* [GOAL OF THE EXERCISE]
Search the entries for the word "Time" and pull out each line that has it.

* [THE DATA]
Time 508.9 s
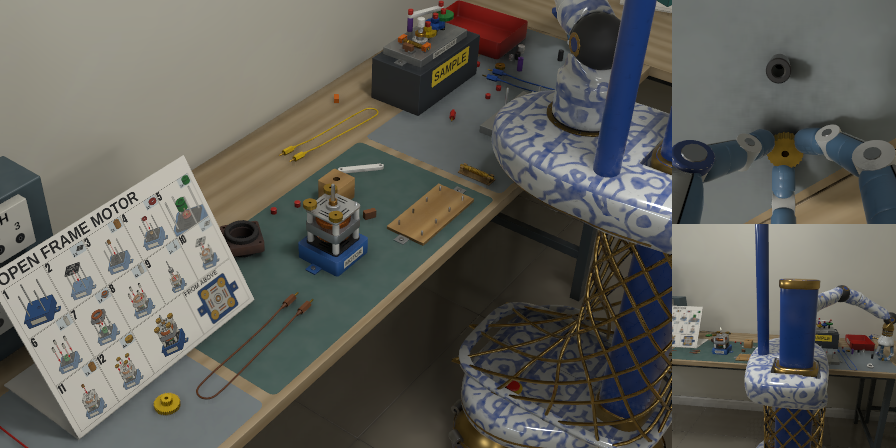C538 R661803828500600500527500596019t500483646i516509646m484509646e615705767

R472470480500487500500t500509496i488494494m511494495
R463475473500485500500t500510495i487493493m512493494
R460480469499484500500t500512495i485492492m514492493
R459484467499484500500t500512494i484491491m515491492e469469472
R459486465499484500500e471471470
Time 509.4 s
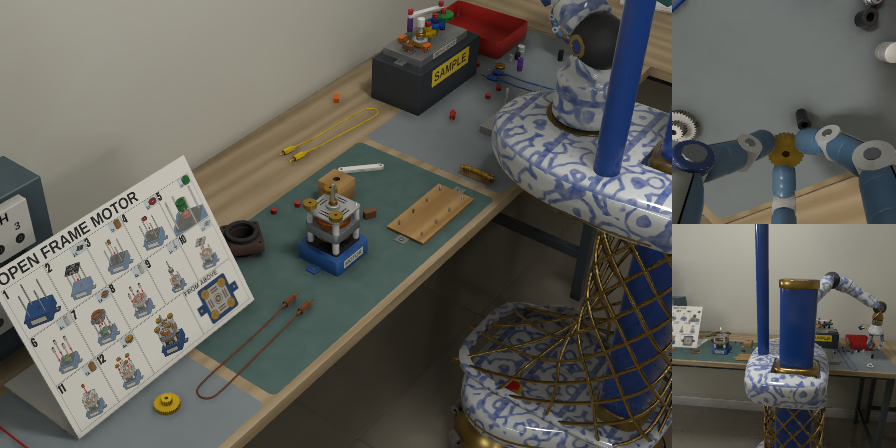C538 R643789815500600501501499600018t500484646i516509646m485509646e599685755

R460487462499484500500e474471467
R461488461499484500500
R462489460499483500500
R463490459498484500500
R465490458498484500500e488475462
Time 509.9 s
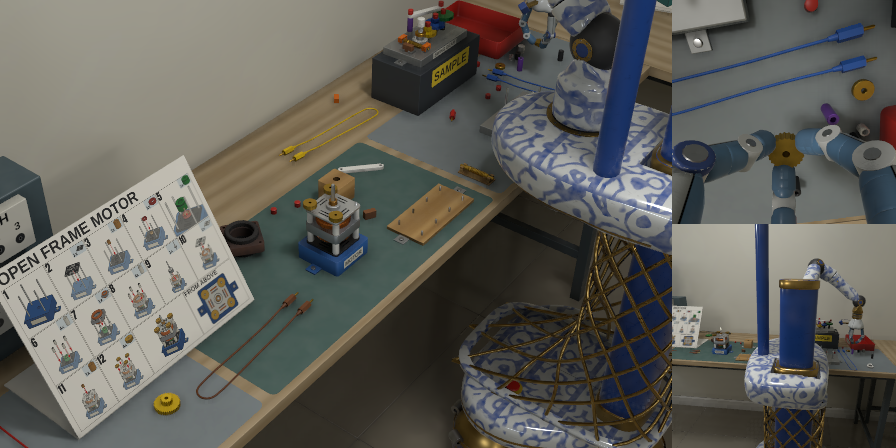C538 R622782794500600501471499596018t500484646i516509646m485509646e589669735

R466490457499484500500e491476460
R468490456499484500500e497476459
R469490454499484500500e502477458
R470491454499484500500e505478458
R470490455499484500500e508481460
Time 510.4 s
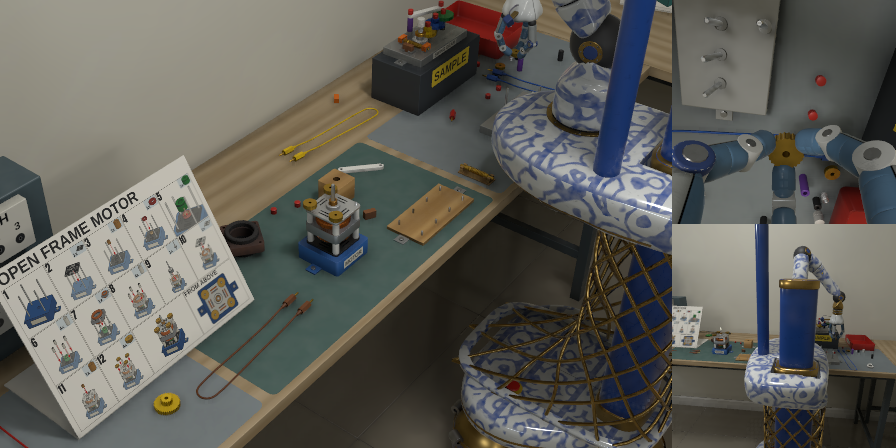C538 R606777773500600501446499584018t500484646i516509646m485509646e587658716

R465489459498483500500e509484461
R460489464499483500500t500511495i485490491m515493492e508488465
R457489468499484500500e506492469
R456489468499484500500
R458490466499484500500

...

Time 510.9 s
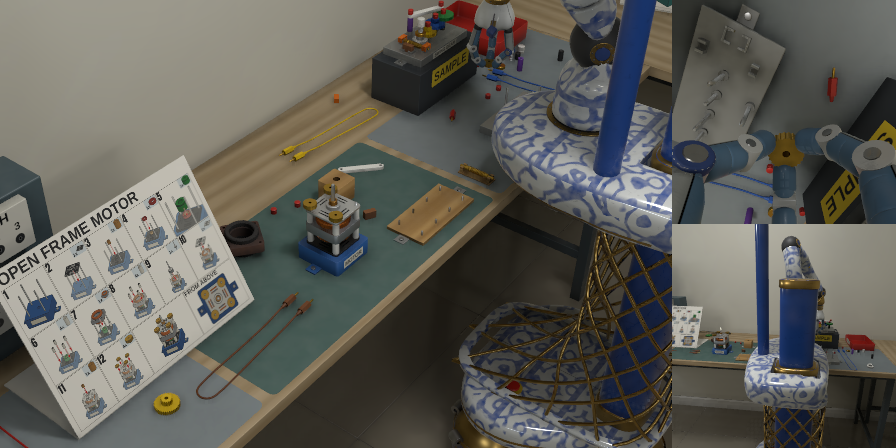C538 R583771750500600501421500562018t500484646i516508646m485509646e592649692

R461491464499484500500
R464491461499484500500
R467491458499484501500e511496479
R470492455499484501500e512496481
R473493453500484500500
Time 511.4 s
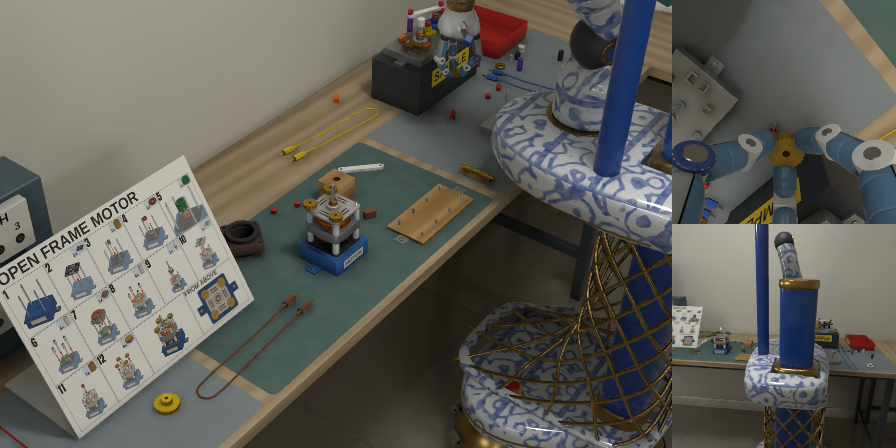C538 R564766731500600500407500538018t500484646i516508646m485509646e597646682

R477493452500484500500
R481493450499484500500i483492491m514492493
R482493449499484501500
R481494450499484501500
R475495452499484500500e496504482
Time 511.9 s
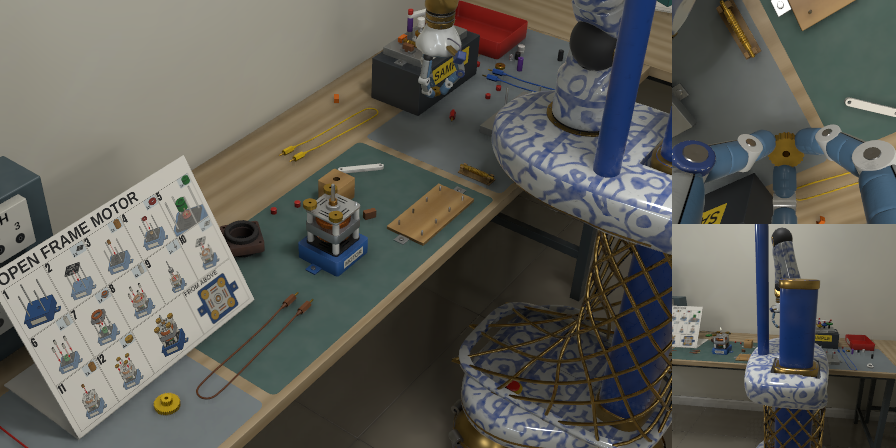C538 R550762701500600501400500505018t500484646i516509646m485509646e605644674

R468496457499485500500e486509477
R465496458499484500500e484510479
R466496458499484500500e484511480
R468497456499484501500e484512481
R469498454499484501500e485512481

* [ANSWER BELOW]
Time 508.9 s
Time 509.4 s
Time 509.9 s
Time 510.4 s
Time 510.9 s
Time 511.4 s
Time 511.9 s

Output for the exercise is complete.